Bertrand : Voyez ces tableaux qui représentent des scènes de la vie du livre, sa création, son usage, son installation sur l’île, le fait qu’on y abatte les arbres, peut être pour l’empêcher de s’enfuir. On y voit trois bateaux, vingt cinq lanciers qui prennent le livre, là l’océan, un fleuve, une île au milieu d’une cité et un diable aux pieds fourchus qui en prend possession. Dans les derniers tableaux, on voit la guerre, la guerre partout avec des légions aux crânes grimaçants. On voit un futur pour ce grimoire. Un futur que nous avons empêché, j’espère. Il est étrange que cette culture ancienne nous représente le diable tel que nous le connaissons.
L’officier : J’avais pour ordre de rapporter cet objet sur Paris, ce qui correspond bien à la ville avec une île, c’est à l’île de la cité que je dois rapporter mes prises, objets, et créatures. Je rapporterais les cadavres des géants qui s’empilent dans le couloir, et le lutrin.
Arthur : L’histoire future du livre ne mentionne pas notre intervention. Monsieur, le livre a sacrifié vos hommes pour nous empêcher d’agir. Il a vu sa perte et sacrifié le destin qu’il connaissait pour contrecarrer sa destruction qui n’était pas écrite. Nous connaissions le livre. Ceux qui l’ont mis à l’abri ici ne savaient rien de nous.
L’officier : Vous avez raison, mais il y a une escouade par navire, les suivants auraient pu être les vingt cinq de la prédiction pour l’emporter vers sa destinée. Je vais rentrer à bord et faire mon rapport. Les équipes viendront ramasser nos morts, les créatures et les preuves. Effacez les traces de vos chevaux et cachez vous jusqu’à ce que nous partions.
Bertrand vérifie l’état de ses amis, presque indemnes, ne s’étonne plus de la guérison miraculeuse de la Dame, qui se retrouve en guenilles. Elle profite de l’occupation des hommes et d’un coin tranquille pour se changer, ôte ses haillons dissous, enfile son avant dernière tunique.
Les cinq compagnons se rassemblent et préparent leur fuite. Le soulagement se mêle à l’horreur. La quête est achevée mais la convoitise pour son objet a causé beaucoup de malheur et de morts. Les trois navires sont encore là, seule une petite fraction de leurs occupants est arrivé.

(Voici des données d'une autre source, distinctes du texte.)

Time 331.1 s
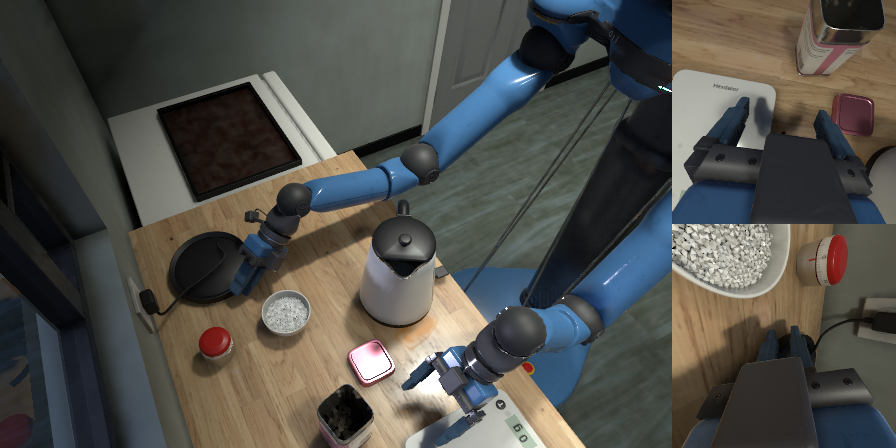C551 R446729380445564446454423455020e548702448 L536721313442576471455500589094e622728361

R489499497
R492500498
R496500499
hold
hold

Arthur : Il faut se mettre à l’abri quelques jours, se cacher peut être, pour laisser ces hommes constater l’absence du grimoire recherché.
Frédérick : allons au nord, derrière cette crête, nous serons sûrement à l’abri.
Philippe : espérons que notre solide embarcation est sauve.
Ils partent chercher les chevaux et prennent la direction du nord, à pied, les rennes en main. Frédérick part à rebours effacer leurs traces. Une demi heure de marche rapide et la crête est franchie. Devant eux, une large cuvette herbue, contenant deux petits lacs et deux étangs. C’est la caldeira d’un ancien volcan dont la paroi basaltique donne une herbe très riche d’un vert profond et des buissons à hauteur d’épaule.
Philippe : Nos chevaux ont de quoi paître, et s’abreuver pendant des mois, mais pas un arbre pour notre usage. J’espère du gibier pour nous.
Arthur : Cachons nous quelques jours, derrière cette petite colline entre les lacs, nous serons invisibles des regards portés de la crête.
Bertrand à la Dame sur le chemin de leur cachette : Grand admirateur de la pensée de Thomas d’Aquin qui dans votre cas se trompe doublement. Pour lui, la femme est un être occasionnel et accidentel, mais votre présence parmi nous est providentielle, il aurait fallut un terrible brasier pour anéantir ce maléfique grimoire. Tout au plus nous aurions fait un bûcher qui n’aurait pas suffit en sacrifiant notre forte yole. Il trouve que en tant qu’individu, la femme est un être chétif et défectueux, mais vous êtes plus résistante et forte que nous, chevaliers. Depuis la digestion du livre, je louerais chaque jour le destin, votre créateur pour vous avoir mise sur notre route, et mon seigneur Arthur pour avoir eu le bon goût et la générosité de vous inviter. Nous vous devons certainement la vie et à coup sur la réussite de notre quête.
Frédérick, après avoir effacer leurs traces s’arrête à la crête porte son regard au sud, voit la mer et une île distante de plusieurs lieues. Le brouillard lors du débarquement, puis leur empressement par la suite, les ont empêchés de prendre conscience de l’autre île, très verte. Frédérick s’allonge au ras de la crête, appelle ses amis, plisse les yeux. Il découvre une île montagneuse plus haute et couverte d’arbres. Les autres s’approchent, ne laissant passer que la tête, et regardent l’île.